Suyun cenneti olarak bilinir. Çevresi de doğal güzelliği ile fotoğraflarda yer alır.

Eskişehir’in kullanma suyu Porsuk havzasından karşılanıyor.

Kamuoyunun yıllarca gündeminde yer almıştır. Kuraklık her geçen gün suyun önemini daha da arttırmaktadır.

Su yaşam demektir..

Nüfus artınca yeni su kaynaklarına ihtiyaç var.

Bu su kaynağı hepimizin bildiği SAKARBAŞI. Yani Sakarya nehrinin doğduğu yer.

Eskişehir’e bu suyun isale hattı ile getirilmesi konusu on yıldır konuşulur durur. Yılmaz hocanın başkanlığı döneminde de sıkça gündeme getirilmişti.

AK Partiden Çifteler belediye başkanlığı yapmış olan Metin ÖZEN bu konuda bilgi ve birikim sahibi.

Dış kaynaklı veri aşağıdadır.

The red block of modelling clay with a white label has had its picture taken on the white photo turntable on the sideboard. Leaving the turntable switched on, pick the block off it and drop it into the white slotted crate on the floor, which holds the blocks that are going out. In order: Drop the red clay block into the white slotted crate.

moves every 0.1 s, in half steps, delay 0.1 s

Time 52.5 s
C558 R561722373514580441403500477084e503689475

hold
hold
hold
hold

Kendisi aynı zamanda iki dönem büyükşehir be ESKİ genel kurul üyeliği de yapmıştı.

SAKARYA başına da, çevre düzenlemeleri ile birlikte piknik alanları yapmıştı.

Ardından gelen Kadir Bıyık’ ta bu çabaları devam ettirmişti

Sakarbaşı konusunun detay bilgilere sahibi. Bu bilgiler DSİ’ nin arşivinde de mevcut. Zamanı geldiğinden tozlu raflardan indirilir ve tedavüle sokulur.

Yeni bir şey değil.

Sonra,29 Kasım 2021 tarihinde Büyükşehir Belediyesi ile DSİ arasında “Sakarbaşı kaynaklarından” su getirilmesini içeren bir protokoller imzalandı.

Kamuoyu biraz oyalandı.

Basına pozlar verildi.

Haber oldu.

TARKAN Demir’de konuyu detaylarını yazmış. Okumanızı öneririm..

Müjde müjde! Sakarbaşı suyu Eskişehir’e, gelecek ve kullanma hatta içme suyu sorunumuz çözülecekti.

Şimdi çiftelerdeki vatandaş sıkıntılı. Şebeke suyu olarak Sakarbaşı suyunu kullanan birçok kırsal mahalleye boru hatları ile su ulaştırılamıyor. Körhasan, Abbashalimpaşa gibi hane nüfusu yüksek mahallelere ESKİ tankerler ile şebeke suyu ulaştırmak zorunda kalıyor.

ARADAN 4 YIL GEÇMİŞ

Ankara Üniversitesi Mühendislik Fakültesi Dekanı Prof. Dr. Yusuf Kadıoğlu tarafından başlatılan etüt çalışmaları, bölgenin su durumu ve ekosistem hakkında önemli veriler elde ettiler.

Ne olduğunu herkes biliyor.

Nedenini, vahşi sulama ve açılan kuyular olarak gösteriliyor..

Müjdeler biter mi?

Sonuç?

Elde var sıfır.

BAYRAM PARASI

Adı Bayram. Soyadı da KURBAN.

Soyadını kendisi söyledi.

Babası zamanında çocuğun ismini BAYRAM koymuş. Ömrü bayram gibi olsun diye.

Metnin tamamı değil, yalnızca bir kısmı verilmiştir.